Quantitative Genomics Laboratories (qGenomics), Barcelona, Catalonia, Spain.

出版信息

Brief Bioinform. 2022 Jan 17;23(1). doi: 10.1093/bib/bbab363.

DOI:10.1093/bib/bbab363

PMID:34498682

Abstract

Rare diseases occur in a smaller proportion of the general population, which is variedly defined as less than 200 000 individuals (US) or in less than 1 in 2000 individuals (Europe). Although rare, they collectively make up to approximately 7000 different disorders, with majority having a genetic origin, and affect roughly 300 million people globally. Most of the patients and their families undergo a long and frustrating diagnostic odyssey. However, advances in the field of genomics have started to facilitate the process of diagnosis, though it is hindered by the difficulty in genome data analysis and interpretation. A major impediment in diagnosis is in the understanding of the diverse approaches, tools and datasets available for variant prioritization, the most important step in the analysis of millions of variants to select a few potential variants. Here we present a review of the latest methodological developments and spectrum of tools available for rare disease genetic variant discovery and recommend appropriate data interpretation methods for variant prioritization. We have categorized the resources based on various steps of the variant interpretation workflow, starting from data processing, variant calling, annotation, filtration and finally prioritization, with a special emphasis on the last two steps. The methods discussed here pertain to elucidating the genetic basis of disease in individual patient cases via trio- or family-based analysis of the genome data.
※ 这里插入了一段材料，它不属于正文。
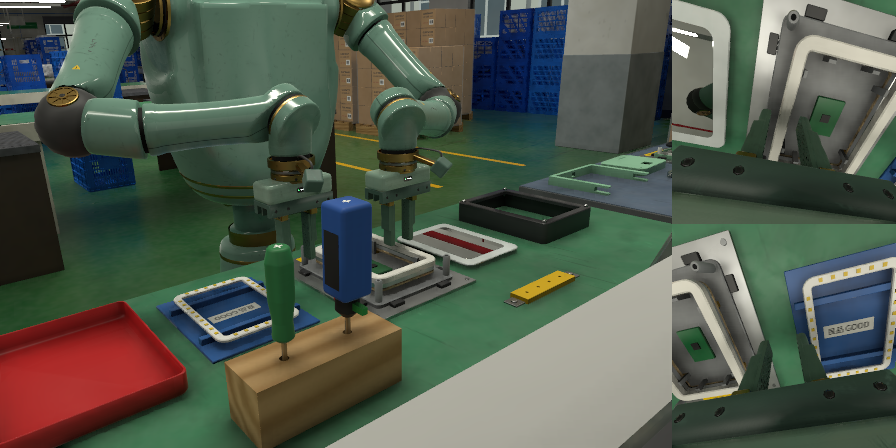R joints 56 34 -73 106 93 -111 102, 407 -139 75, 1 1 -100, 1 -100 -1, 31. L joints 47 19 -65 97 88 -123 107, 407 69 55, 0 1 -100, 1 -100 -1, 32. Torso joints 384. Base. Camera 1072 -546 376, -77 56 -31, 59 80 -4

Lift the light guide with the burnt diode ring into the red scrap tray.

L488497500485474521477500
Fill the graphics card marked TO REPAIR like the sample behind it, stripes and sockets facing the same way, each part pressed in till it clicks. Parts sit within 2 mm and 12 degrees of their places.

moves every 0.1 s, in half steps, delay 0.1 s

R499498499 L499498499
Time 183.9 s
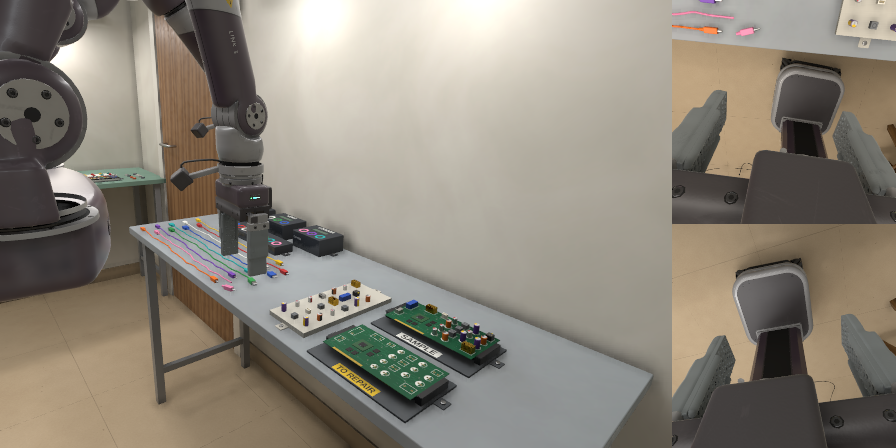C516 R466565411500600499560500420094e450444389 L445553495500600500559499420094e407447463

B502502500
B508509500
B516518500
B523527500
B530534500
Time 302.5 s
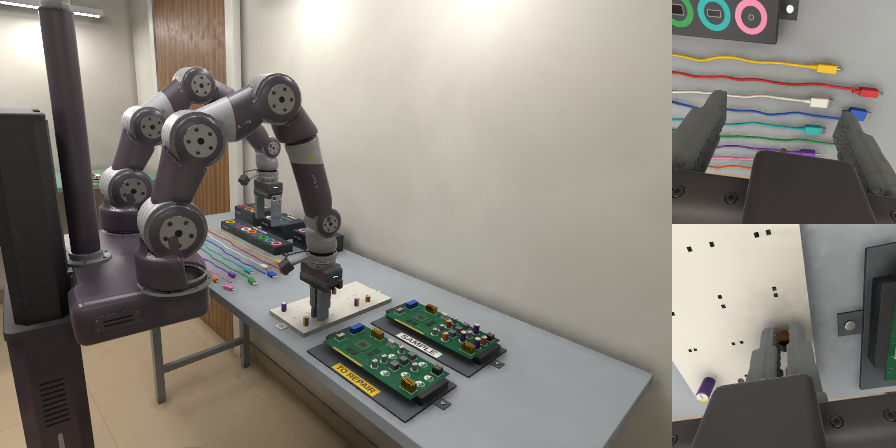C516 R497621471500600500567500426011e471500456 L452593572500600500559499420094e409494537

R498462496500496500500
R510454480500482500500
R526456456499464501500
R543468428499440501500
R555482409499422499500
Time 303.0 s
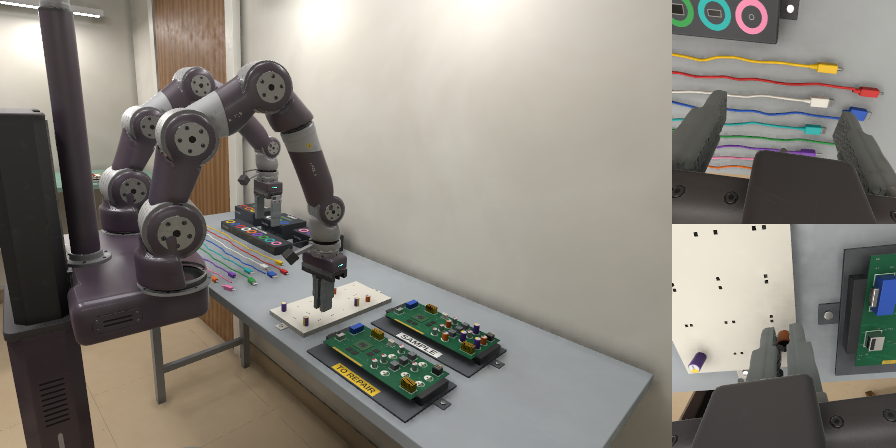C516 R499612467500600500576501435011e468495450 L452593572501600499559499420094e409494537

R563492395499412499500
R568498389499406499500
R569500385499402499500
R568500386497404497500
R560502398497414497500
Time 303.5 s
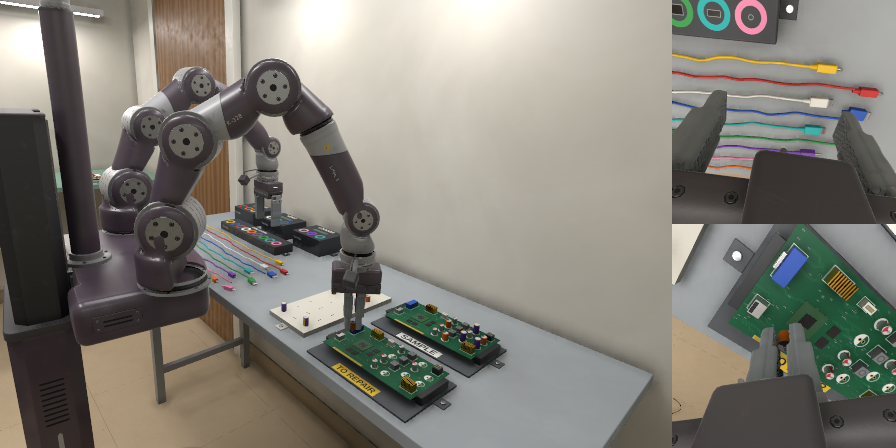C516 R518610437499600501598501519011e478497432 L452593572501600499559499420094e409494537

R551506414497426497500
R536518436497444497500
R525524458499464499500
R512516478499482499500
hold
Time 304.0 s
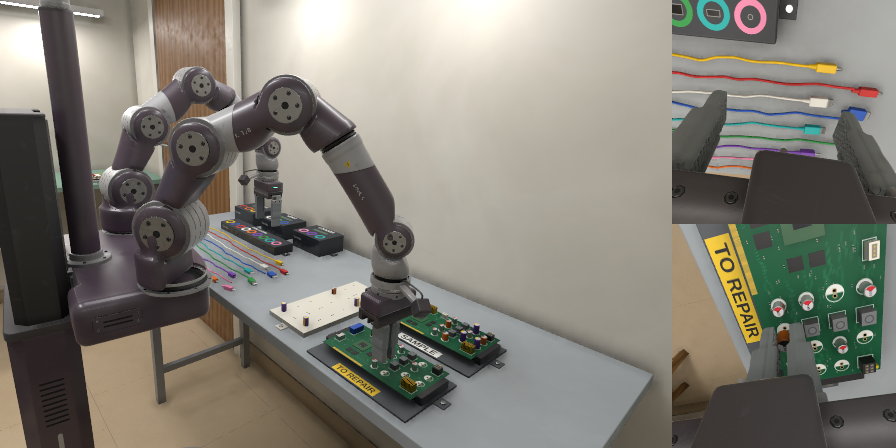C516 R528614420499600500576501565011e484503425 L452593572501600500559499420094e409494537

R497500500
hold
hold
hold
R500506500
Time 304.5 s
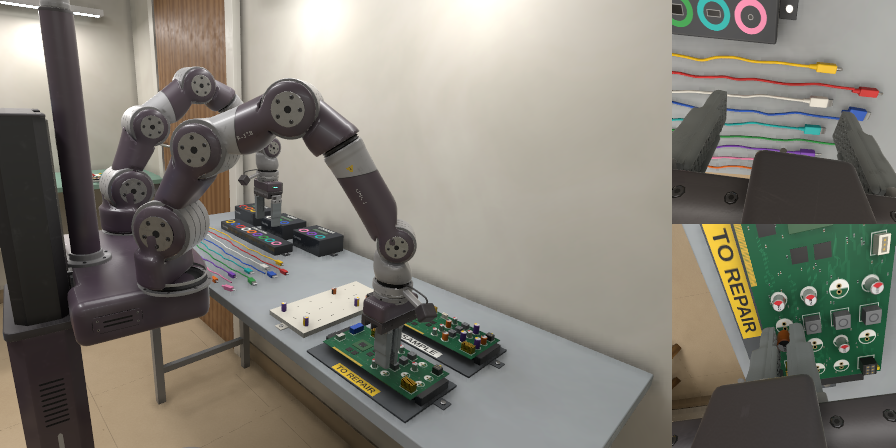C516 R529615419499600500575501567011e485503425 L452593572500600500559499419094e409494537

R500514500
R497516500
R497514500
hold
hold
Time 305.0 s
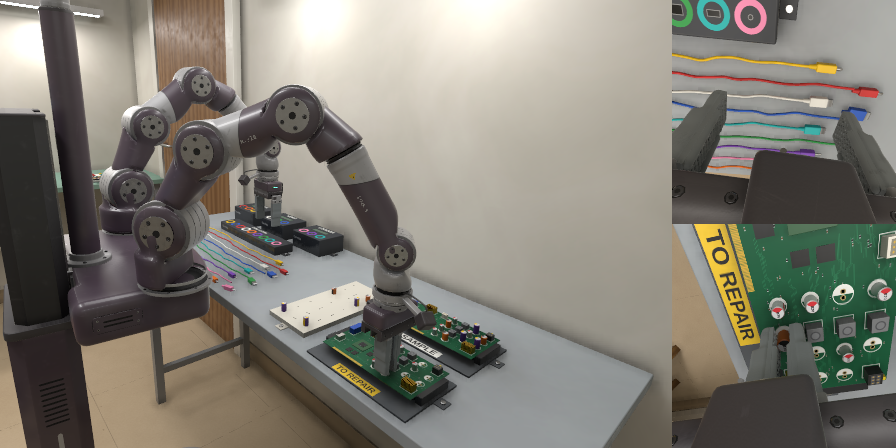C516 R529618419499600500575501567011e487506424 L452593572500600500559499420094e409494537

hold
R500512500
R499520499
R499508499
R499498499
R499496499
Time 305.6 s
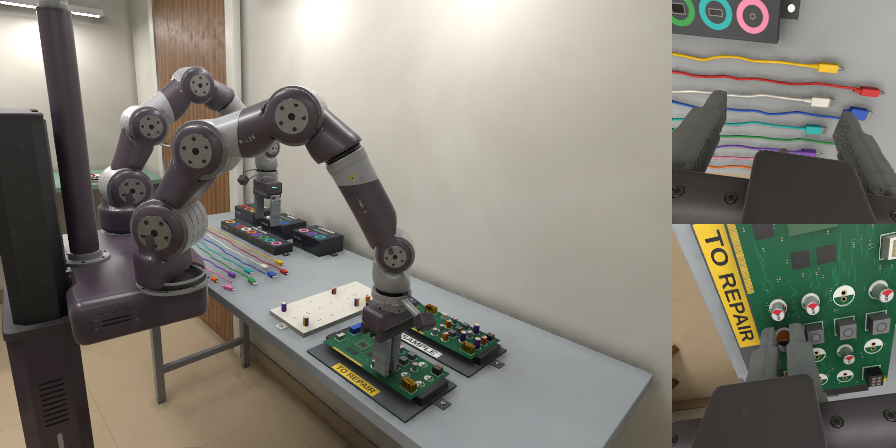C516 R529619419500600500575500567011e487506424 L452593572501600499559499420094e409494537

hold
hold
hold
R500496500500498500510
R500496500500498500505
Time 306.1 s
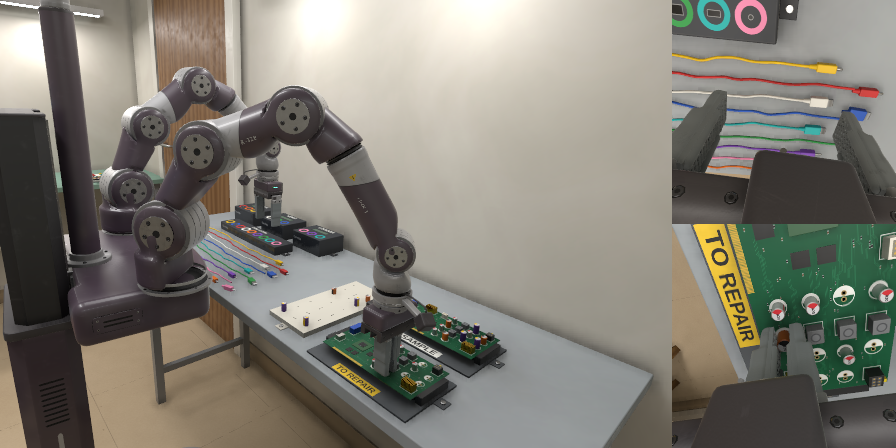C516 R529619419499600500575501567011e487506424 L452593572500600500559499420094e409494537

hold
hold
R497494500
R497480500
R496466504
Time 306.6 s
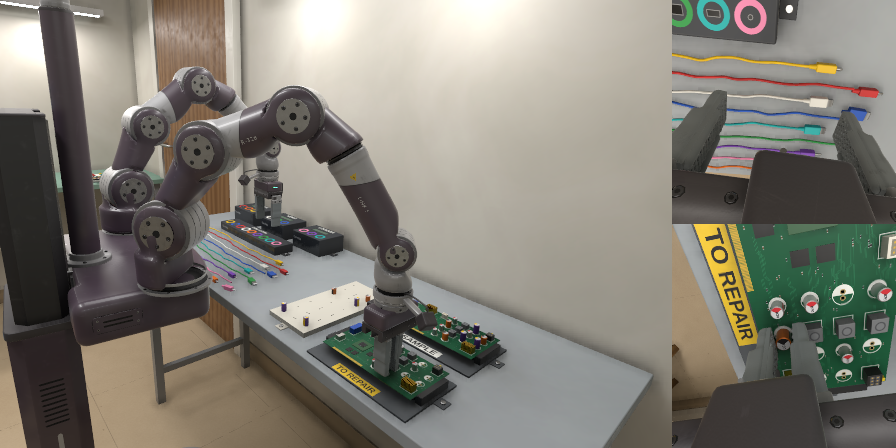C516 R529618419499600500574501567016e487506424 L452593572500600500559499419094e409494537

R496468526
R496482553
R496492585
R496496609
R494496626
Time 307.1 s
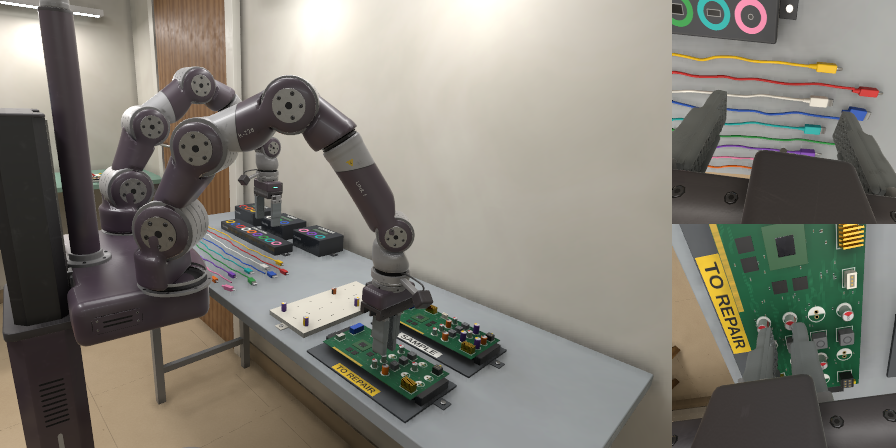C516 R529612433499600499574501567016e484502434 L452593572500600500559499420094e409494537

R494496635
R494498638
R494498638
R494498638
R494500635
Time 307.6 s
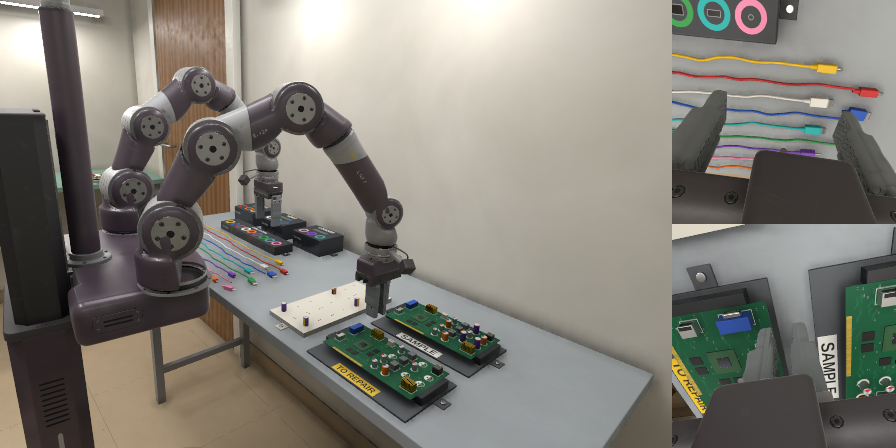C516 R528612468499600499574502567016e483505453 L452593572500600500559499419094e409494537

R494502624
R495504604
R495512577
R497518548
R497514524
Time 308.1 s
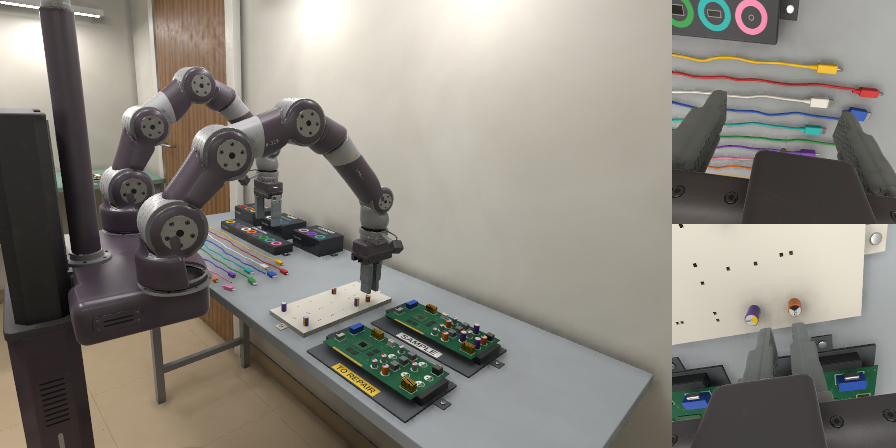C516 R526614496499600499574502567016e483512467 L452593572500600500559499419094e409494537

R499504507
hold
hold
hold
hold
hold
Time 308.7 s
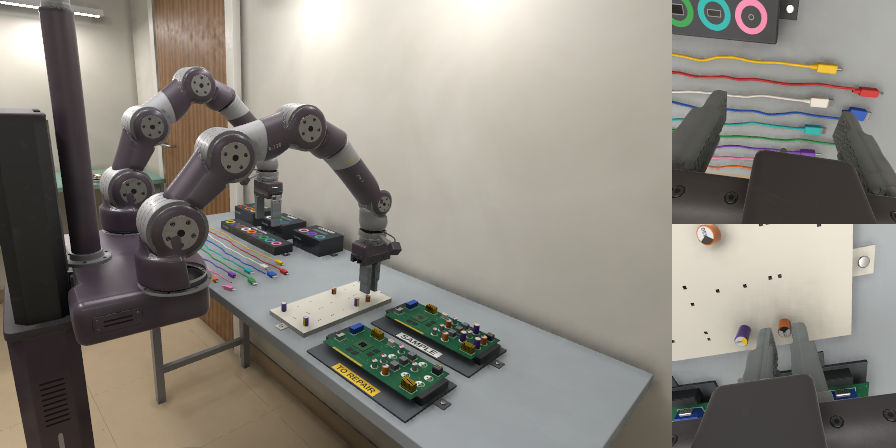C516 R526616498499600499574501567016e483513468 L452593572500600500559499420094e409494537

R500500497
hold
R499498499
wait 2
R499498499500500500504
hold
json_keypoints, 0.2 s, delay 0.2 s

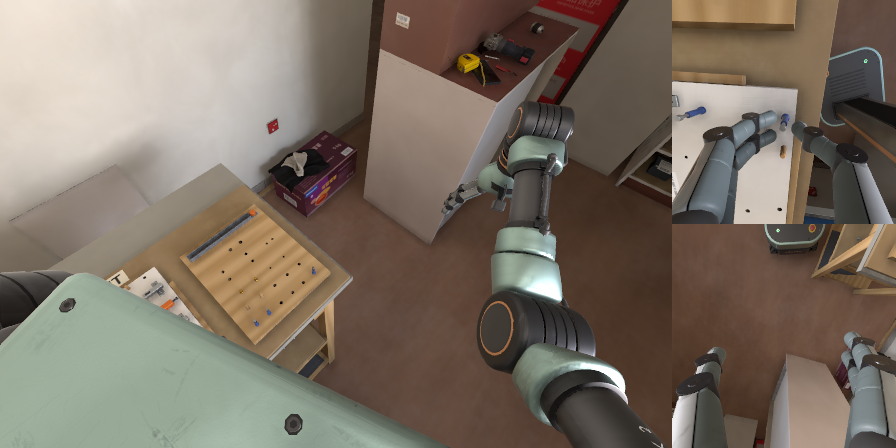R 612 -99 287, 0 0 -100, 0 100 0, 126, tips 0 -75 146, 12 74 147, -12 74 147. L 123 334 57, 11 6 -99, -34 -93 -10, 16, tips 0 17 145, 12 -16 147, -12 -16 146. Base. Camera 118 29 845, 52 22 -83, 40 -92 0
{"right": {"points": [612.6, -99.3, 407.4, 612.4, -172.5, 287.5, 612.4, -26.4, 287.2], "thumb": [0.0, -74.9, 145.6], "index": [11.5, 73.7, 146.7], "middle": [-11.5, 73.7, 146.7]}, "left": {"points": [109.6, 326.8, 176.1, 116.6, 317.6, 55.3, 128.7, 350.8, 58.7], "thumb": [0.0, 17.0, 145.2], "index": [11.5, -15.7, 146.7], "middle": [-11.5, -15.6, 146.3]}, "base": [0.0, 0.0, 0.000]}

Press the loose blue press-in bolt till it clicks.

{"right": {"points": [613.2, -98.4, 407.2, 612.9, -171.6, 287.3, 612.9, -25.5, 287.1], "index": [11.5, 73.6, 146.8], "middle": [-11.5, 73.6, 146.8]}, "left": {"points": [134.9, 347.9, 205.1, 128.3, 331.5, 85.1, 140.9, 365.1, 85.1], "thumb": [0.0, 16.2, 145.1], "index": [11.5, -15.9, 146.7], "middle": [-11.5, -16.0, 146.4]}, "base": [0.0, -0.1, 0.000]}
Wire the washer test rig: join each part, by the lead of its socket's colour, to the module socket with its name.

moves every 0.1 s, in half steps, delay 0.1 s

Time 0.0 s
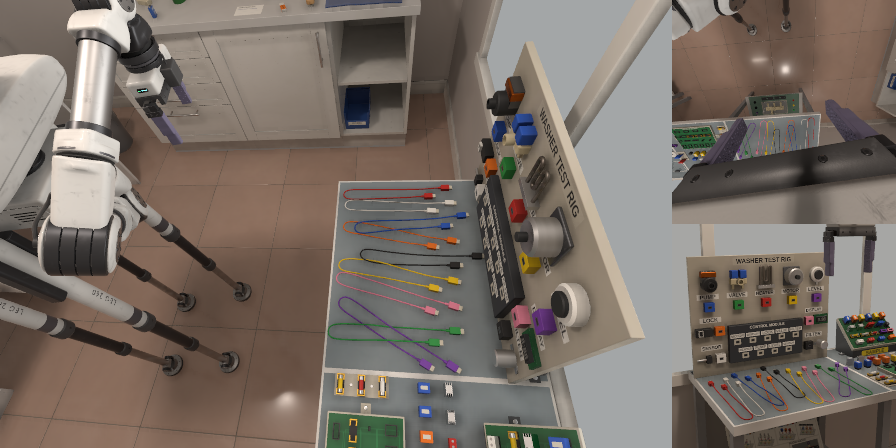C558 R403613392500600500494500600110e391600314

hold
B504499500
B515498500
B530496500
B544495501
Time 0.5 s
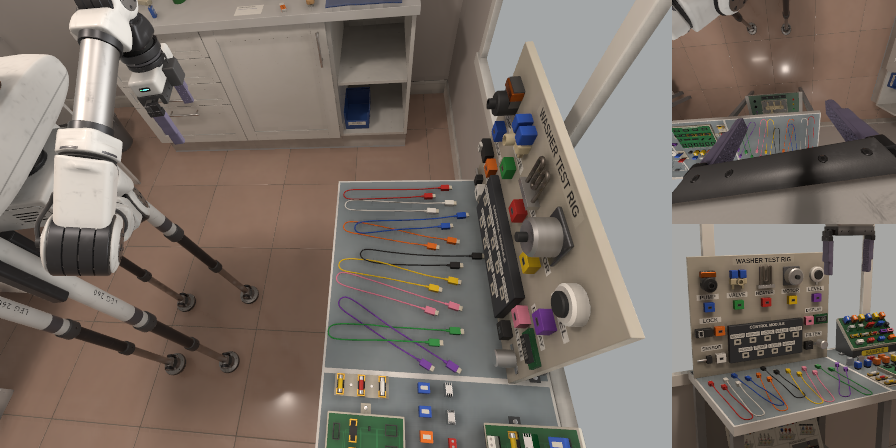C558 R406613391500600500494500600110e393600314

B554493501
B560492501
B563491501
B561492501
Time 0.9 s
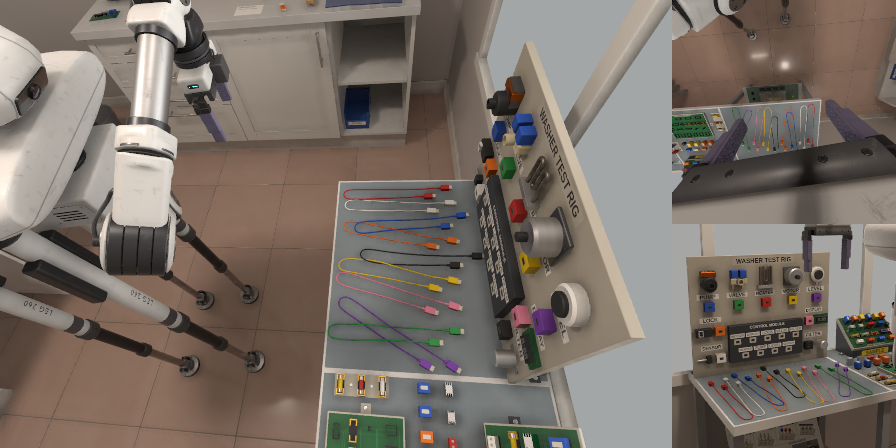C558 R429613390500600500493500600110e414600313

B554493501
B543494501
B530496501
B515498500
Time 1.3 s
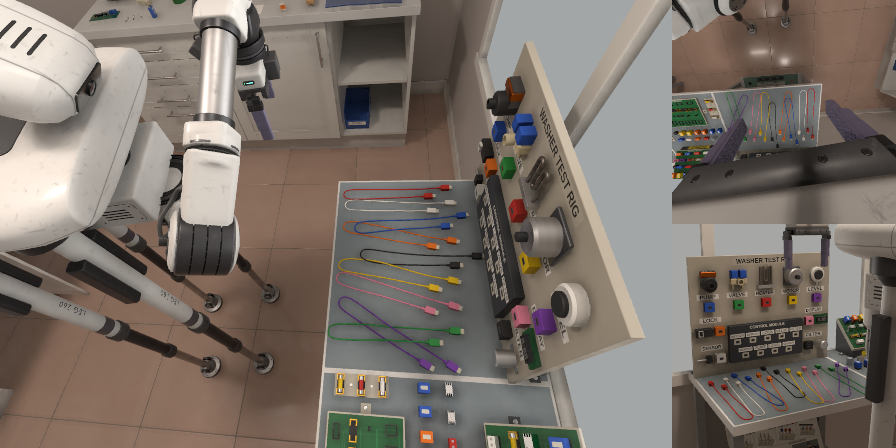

We advocate the use of a combination of tools and datasets and to follow multiple iterative approaches to elucidate the potential causative variant.

摘要

罕见病在总人口中的比例较小，其定义各不相同，在美国为少于 20 万人，在欧洲为少于每 2000 人中有 1 人。尽管罕见，但它们共同构成了大约 7000 种不同的疾病，其中大多数具有遗传起源，影响着全球约 3 亿人。大多数患者及其家属都经历了漫长而令人沮丧的诊断之旅。然而，基因组学领域的进步已经开始促进诊断过程，尽管由于基因组数据分析和解释的困难而受阻。诊断的一个主要障碍是理解用于变异优先级排序的各种方法、工具和数据集，这是分析数百万个变体以选择少数潜在变体的分析过程中最重要的一步。在这里，我们回顾了用于罕见病遗传变异发现的最新方法学进展和工具，并为变异优先级排序推荐了适当的数据解释方法。我们根据变异解释工作流程的各个步骤对资源进行了分类，从数据处理、变异调用、注释、过滤到最后是优先级排序，特别强调了最后两个步骤。这里讨论的方法涉及通过对基因组数据进行三或家系分析来阐明个体患者病例的疾病遗传基础。我们提倡使用工具和数据集的组合，并遵循多种迭代方法来阐明潜在的致病变体。